A inscrição fenícia da Paraíba (1871)
Em 1871, o IHGB recebeu uma carta vinda de uma localidade chamada Paraíba (existem várias regiões, cidades e rios com esse nome no Brasil). A mesma descrevia o encontro de uma grande laje na fazenda de Joaquim Alves da Costa, onde existiriam letras misteriosas, que foram copiadas pelo filho do fazendeiro e enviadas à capital. O então diretor do Museu Nacional (RJ), o arqueólogo Ladislau Neto, enviou aos jornais uma tradução dessas letras, que descreveriam uma expedição saída da cidade de Sidon (na Fenícia), durante o reinado de Hiram I, que se perdeu e veio parar no Brasil. A notícia correu o mundo, sendo noticiada por diversos periódicos e por grandes autoridades. Em 1874 os epigrafistas S. Euting e Schlottmann demonstraram que a inscrição era uma fraude. O próprio Ladislau Neto admitiu o seu equívoco no ano de 1885, em uma carta enviada à maior autoridade em feniciologia do século XIX, o francês Ernest Renan (Neto, 1885). Os membros do IHGB e do Museu Nacional tentaram localizar a fazenda onde havia sido realizada a descoberta, mas foi constatado que Joaquim Costa e sua fazenda não existiam. Foi um embuste realizado com a intenção de desmoralizar a academia imperial ou ao contrário, glorificar algum de seus membros. Nesta última hipótese, a maioria dos pesquisadores sempre considerou que Ladislau Neto teria feito a fraude. Mas segundo nossos estudos, a inscrição da Paraíba possivelmente foi executada pelo arqueólogo e epigrafista francês Conde de La Hure. Uma vingança pela falta de incentivo financeiro do IHGB às suas pesquisas na pré-história de Santa Catarina (Langer, 2000, p. 80-90).

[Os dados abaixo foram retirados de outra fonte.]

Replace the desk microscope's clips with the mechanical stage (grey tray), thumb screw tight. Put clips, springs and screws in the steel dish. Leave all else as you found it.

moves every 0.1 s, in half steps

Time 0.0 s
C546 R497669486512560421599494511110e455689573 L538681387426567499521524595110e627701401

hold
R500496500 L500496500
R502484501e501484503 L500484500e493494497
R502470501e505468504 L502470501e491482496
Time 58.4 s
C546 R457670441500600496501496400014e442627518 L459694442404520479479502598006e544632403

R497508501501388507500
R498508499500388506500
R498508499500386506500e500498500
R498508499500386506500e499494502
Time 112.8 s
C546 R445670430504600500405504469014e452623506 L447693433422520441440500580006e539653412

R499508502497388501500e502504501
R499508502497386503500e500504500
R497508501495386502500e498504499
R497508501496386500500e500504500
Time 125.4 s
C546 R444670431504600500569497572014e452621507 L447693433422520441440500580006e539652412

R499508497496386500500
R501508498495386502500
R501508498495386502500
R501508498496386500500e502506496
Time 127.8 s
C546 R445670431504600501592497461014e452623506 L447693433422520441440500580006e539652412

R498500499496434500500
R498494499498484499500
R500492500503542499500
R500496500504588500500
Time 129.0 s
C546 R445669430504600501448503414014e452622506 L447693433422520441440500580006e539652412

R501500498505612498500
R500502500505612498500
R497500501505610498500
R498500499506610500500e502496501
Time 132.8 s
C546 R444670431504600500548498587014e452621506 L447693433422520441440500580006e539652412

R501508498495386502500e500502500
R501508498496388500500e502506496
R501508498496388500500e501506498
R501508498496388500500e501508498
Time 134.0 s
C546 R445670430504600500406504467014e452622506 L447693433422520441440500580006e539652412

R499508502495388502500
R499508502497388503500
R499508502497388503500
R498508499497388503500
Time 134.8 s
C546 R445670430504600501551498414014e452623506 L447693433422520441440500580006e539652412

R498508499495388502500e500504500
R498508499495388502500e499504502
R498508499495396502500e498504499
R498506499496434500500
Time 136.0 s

A pedra de Diamantina (1970)
Na cidade de Diamantina (Minas Gerais), o sr. Jair Emídio Ferreira mudava o assoalho de sua casa, quando subitamente encontrou um estranho objeto: uma pequena rocha do tamanho de um prato, com desenhos e letras esculpidas em sua face. Jornais locais e nacionais da década de 1970 noticiaram com grande alarde que este vestígio teria origem fenícia. Segundo nossas análises, a figura tenta imitar uma espécie de sacerdote fenício-semita e as letras uma mistura do alfabeto hebraico com o latim: trata-se de uma fraude muito mal realizada que não despertou maiores atenções dos acadêmicos. A pedra de Diamantina encontra-se desaparecida. Segundo notícias veiculadas na região, ela teria sido vendida por Jair Ferreira para um colecionador norte-americano.
A pedra de Gaspar (1972)
No sítio arqueológico denominado Sambaqui de Poço Grande (Gaspar, SC), propriedade de Olimpio Hanemann, foi encontrada uma rocha com traços de alfabeto semítico. No dia 28 de junho de 1972 a imprensa local noticiou a descoberta do vestígio, afirmando tratar-se de uma promissória fenícia. Segundo o professor Evaldo Pauli da UFSC, estas inscrições poderiam constituir a prova de que navegantes semitas estiveram antes de Cabral no nosso país, tese compartilhada pelo frei Simão Voigt (RJ). Após muitos anos de debates e especulações, o renomado epigrafista Frank Moore Gross (Universidade de Harward) declarou que tratava-se de uma falsificação. O autor da fraude teria modificado as letras de um conhecido documento semítico, a inscrição Baal Libanon. O paradeiro atual da pedra de Gaspar é o Museu do Homem do Sambaqui, em Florianópolis (SC).
EPÍLOGO: O SIGNIFICADO DAS FRAUDES EPIGRÁFICAS
"Dentro do que o saber histórico chama de 'mitoso', o ilusório se nutre da memória antiga, e o fictício se apropria das narrativas dos logógrafos, das investigações dos arqueólogos e das litanias dos genealogistas". Marcel Detienne, A invenção da mitologia, 1992.
As fraudes epigráficas surgidas desde meados do século XVIII, constituíram a única alternativa encontrada pelos pesquisadores de comprovarem um mito colonial - antigos europeus estiveram no Novo Mundo antes de Colombo.
Constituiu a impossibilidade de explicar a originalidade dos desaparecidos habitantes da pré-história.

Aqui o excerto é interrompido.